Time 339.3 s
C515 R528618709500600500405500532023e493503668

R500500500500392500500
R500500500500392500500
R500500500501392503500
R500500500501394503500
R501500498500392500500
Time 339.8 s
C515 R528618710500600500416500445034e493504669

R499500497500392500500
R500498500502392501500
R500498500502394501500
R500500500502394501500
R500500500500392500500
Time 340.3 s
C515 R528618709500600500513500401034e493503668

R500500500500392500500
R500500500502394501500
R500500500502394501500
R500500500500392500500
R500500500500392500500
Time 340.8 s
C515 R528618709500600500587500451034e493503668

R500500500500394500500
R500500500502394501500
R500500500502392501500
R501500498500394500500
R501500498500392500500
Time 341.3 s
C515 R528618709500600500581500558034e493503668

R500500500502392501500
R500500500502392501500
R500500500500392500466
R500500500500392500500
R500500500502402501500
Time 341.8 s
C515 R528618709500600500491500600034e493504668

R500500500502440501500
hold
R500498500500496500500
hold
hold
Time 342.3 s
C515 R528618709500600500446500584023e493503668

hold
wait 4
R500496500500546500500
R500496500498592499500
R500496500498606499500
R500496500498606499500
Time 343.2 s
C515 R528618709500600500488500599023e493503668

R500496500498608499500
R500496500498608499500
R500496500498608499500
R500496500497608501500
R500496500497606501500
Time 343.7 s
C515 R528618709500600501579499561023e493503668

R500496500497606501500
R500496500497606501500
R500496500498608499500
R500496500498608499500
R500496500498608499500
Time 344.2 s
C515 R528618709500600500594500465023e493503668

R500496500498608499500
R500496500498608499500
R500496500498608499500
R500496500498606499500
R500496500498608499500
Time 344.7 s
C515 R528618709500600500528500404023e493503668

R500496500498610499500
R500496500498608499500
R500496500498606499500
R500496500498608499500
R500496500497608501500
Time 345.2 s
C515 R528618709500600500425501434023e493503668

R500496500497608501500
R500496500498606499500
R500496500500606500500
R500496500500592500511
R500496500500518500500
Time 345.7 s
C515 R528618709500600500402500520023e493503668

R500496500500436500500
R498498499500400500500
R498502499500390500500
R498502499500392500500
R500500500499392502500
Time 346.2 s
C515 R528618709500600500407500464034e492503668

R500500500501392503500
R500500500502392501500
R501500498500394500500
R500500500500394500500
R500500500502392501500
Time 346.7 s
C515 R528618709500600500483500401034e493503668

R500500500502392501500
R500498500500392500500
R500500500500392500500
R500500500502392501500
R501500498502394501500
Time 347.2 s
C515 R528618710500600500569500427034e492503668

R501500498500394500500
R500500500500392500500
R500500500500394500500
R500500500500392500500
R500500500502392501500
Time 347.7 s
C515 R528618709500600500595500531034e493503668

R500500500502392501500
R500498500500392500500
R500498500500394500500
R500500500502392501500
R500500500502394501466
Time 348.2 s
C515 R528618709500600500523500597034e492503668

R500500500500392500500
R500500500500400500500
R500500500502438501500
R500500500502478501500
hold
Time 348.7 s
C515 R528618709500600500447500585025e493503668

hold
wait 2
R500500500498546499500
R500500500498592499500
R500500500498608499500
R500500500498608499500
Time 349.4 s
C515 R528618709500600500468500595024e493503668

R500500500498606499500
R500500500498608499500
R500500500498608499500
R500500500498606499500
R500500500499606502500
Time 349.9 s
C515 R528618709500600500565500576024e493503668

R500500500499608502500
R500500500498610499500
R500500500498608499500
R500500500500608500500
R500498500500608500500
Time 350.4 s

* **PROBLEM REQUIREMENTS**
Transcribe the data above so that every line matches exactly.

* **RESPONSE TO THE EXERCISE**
Time 339.3 s
C515 R528618709500600500405500532023e493503668

R500500500500392500500
R500500500500392500500
R500500500501392503500
R500500500501394503500
R501500498500392500500
Time 339.8 s
C515 R528618710500600500416500445034e493504669

R499500497500392500500
R500498500502392501500
R500498500502394501500
R500500500502394501500
R500500500500392500500
Time 340.3 s
C515 R528618709500600500513500401034e493503668

R500500500500392500500
R500500500502394501500
R500500500502394501500
R500500500500392500500
R500500500500392500500
Time 340.8 s
C515 R528618709500600500587500451034e493503668

R500500500500394500500
R500500500502394501500
R500500500502392501500
R501500498500394500500
R501500498500392500500
Time 341.3 s
C515 R528618709500600500581500558034e493503668

R500500500502392501500
R500500500502392501500
R500500500500392500466
R500500500500392500500
R500500500502402501500
Time 341.8 s
C515 R528618709500600500491500600034e493504668

R500500500502440501500
hold
R500498500500496500500
hold
hold
Time 342.3 s
C515 R528618709500600500446500584023e493503668

hold
wait 4
R500496500500546500500
R500496500498592499500
R500496500498606499500
R500496500498606499500
Time 343.2 s
C515 R528618709500600500488500599023e493503668

R500496500498608499500
R500496500498608499500
R500496500498608499500
R500496500497608501500
R500496500497606501500
Time 343.7 s
C515 R528618709500600501579499561023e493503668

R500496500497606501500
R500496500497606501500
R500496500498608499500
R500496500498608499500
R500496500498608499500
Time 344.2 s
C515 R528618709500600500594500465023e493503668

R500496500498608499500
R500496500498608499500
R500496500498608499500
R500496500498606499500
R500496500498608499500
Time 344.7 s
C515 R528618709500600500528500404023e493503668

R500496500498610499500
R500496500498608499500
R500496500498606499500
R500496500498608499500
R500496500497608501500
Time 345.2 s
C515 R528618709500600500425501434023e493503668

R500496500497608501500
R500496500498606499500
R500496500500606500500
R500496500500592500511
R500496500500518500500
Time 345.7 s
C515 R528618709500600500402500520023e493503668

R500496500500436500500
R498498499500400500500
R498502499500390500500
R498502499500392500500
R500500500499392502500
Time 346.2 s
C515 R528618709500600500407500464034e492503668

R500500500501392503500
R500500500502392501500
R501500498500394500500
R500500500500394500500
R500500500502392501500
Time 346.7 s
C515 R528618709500600500483500401034e493503668

R500500500502392501500
R500498500500392500500
R500500500500392500500
R500500500502392501500
R501500498502394501500
Time 347.2 s
C515 R528618710500600500569500427034e492503668

R501500498500394500500
R500500500500392500500
R500500500500394500500
R500500500500392500500
R500500500502392501500
Time 347.7 s
C515 R528618709500600500595500531034e493503668

R500500500502392501500
R500498500500392500500
R500498500500394500500
R500500500502392501500
R500500500502394501466
Time 348.2 s
C515 R528618709500600500523500597034e492503668

R500500500500392500500
R500500500500400500500
R500500500502438501500
R500500500502478501500
hold
Time 348.7 s
C515 R528618709500600500447500585025e493503668

hold
wait 2
R500500500498546499500
R500500500498592499500
R500500500498608499500
R500500500498608499500
Time 349.4 s
C515 R528618709500600500468500595024e493503668

R500500500498606499500
R500500500498608499500
R500500500498608499500
R500500500498606499500
R500500500499606502500
Time 349.9 s
C515 R528618709500600500565500576024e493503668

R500500500499608502500
R500500500498610499500
R500500500498608499500
R500500500500608500500
R500498500500608500500
Time 350.4 s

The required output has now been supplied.